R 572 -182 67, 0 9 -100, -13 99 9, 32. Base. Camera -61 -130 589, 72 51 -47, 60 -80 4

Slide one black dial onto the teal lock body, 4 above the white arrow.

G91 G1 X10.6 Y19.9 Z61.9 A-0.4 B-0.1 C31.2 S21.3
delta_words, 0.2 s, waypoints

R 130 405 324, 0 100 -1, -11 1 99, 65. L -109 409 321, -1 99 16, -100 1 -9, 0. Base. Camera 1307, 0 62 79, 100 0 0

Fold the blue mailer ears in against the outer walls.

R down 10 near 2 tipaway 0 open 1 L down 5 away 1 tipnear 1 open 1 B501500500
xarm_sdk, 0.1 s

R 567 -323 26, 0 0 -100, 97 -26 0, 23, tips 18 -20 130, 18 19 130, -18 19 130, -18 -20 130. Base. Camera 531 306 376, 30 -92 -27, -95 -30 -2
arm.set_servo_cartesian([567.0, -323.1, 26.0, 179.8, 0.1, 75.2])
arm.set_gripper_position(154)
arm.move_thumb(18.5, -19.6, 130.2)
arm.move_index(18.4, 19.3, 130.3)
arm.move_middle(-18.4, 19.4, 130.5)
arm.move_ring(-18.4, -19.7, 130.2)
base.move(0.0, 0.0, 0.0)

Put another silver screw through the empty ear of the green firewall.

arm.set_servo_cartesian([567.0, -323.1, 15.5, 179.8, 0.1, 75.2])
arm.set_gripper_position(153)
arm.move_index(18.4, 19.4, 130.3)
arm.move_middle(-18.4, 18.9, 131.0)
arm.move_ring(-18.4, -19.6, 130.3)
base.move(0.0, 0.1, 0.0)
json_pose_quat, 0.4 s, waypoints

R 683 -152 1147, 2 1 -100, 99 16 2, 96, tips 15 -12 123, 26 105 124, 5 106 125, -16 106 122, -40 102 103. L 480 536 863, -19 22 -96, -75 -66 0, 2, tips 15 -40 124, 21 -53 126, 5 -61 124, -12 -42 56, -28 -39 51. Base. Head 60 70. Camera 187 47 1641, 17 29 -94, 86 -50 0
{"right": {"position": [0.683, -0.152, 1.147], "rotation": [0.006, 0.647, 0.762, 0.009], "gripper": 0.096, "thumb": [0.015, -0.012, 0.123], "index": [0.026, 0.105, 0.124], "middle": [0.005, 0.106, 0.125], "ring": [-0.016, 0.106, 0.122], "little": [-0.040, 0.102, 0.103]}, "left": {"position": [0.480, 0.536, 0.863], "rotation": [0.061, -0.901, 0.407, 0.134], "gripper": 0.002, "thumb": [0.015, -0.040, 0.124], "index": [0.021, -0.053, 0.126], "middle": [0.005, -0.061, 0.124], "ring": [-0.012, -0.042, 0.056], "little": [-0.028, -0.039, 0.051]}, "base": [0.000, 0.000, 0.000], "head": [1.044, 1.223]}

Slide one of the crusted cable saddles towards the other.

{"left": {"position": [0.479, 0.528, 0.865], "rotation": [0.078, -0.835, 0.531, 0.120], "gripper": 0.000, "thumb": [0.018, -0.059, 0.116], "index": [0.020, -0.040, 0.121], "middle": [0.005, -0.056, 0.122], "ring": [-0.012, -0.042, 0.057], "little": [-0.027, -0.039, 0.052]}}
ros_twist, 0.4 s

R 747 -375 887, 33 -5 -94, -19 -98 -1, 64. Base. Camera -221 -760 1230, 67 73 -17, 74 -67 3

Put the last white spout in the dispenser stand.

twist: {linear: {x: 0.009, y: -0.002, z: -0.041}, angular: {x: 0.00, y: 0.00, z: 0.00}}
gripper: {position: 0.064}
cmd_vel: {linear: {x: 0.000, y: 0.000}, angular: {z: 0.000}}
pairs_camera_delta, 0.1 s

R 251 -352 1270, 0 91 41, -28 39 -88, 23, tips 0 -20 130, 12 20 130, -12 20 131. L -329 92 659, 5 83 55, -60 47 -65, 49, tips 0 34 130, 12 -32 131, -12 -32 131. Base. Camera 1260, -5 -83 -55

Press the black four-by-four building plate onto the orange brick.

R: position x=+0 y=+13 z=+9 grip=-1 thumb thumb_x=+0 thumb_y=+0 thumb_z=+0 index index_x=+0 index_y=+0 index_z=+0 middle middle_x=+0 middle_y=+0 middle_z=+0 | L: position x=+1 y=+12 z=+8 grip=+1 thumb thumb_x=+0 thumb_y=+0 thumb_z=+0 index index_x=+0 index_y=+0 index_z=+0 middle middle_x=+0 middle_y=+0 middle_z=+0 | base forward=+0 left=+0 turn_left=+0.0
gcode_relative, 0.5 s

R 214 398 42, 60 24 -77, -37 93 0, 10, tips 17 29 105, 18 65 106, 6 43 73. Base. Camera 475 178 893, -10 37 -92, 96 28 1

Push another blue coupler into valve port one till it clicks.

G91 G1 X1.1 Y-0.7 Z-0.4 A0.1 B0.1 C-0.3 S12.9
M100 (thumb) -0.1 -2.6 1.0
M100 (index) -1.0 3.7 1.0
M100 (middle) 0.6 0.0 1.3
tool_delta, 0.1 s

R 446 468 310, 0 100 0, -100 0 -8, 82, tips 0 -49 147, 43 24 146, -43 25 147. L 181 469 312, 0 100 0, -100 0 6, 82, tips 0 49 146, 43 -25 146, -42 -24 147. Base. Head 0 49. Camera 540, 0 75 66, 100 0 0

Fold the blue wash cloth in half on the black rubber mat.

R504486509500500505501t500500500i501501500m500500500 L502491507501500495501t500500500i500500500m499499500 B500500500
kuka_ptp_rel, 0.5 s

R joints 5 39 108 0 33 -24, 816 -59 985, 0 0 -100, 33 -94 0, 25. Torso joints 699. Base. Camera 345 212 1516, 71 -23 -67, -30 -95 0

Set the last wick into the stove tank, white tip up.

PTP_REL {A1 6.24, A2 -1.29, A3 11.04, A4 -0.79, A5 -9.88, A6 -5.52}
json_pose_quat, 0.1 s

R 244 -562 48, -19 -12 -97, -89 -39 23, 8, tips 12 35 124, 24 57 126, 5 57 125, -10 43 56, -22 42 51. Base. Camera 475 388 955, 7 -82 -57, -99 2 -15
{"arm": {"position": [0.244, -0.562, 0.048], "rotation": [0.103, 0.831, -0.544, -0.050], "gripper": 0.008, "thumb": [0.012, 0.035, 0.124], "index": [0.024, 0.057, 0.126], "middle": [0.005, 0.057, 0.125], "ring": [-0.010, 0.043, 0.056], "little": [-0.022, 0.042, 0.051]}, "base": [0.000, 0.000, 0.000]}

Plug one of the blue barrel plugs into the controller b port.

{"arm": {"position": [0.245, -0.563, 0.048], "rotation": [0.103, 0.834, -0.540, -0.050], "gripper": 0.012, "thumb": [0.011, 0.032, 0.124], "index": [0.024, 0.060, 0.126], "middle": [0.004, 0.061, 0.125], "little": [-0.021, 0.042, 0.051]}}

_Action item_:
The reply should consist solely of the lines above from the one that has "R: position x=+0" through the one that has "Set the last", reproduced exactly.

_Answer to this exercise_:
R: position x=+0 y=+13 z=+9 grip=-1 thumb thumb_x=+0 thumb_y=+0 thumb_z=+0 index index_x=+0 index_y=+0 index_z=+0 middle middle_x=+0 middle_y=+0 middle_z=+0 | L: position x=+1 y=+12 z=+8 grip=+1 thumb thumb_x=+0 thumb_y=+0 thumb_z=+0 index index_x=+0 index_y=+0 index_z=+0 middle middle_x=+0 middle_y=+0 middle_z=+0 | base forward=+0 left=+0 turn_left=+0.0
gcode_relative, 0.5 s

R 214 398 42, 60 24 -77, -37 93 0, 10, tips 17 29 105, 18 65 106, 6 43 73. Base. Camera 475 178 893, -10 37 -92, 96 28 1

Push another blue coupler into valve port one till it clicks.

G91 G1 X1.1 Y-0.7 Z-0.4 A0.1 B0.1 C-0.3 S12.9
M100 (thumb) -0.1 -2.6 1.0
M100 (index) -1.0 3.7 1.0
M100 (middle) 0.6 0.0 1.3
tool_delta, 0.1 s

R 446 468 310, 0 100 0, -100 0 -8, 82, tips 0 -49 147, 43 24 146, -43 25 147. L 181 469 312, 0 100 0, -100 0 6, 82, tips 0 49 146, 43 -25 146, -42 -24 147. Base. Head 0 49. Camera 540, 0 75 66, 100 0 0

Fold the blue wash cloth in half on the black rubber mat.

R504486509500500505501t500500500i501501500m500500500 L502491507501500495501t500500500i500500500m499499500 B500500500
kuka_ptp_rel, 0.5 s

R joints 5 39 108 0 33 -24, 816 -59 985, 0 0 -100, 33 -94 0, 25. Torso joints 699. Base. Camera 345 212 1516, 71 -23 -67, -30 -95 0

Set the last wick into the stove tank, white tip up.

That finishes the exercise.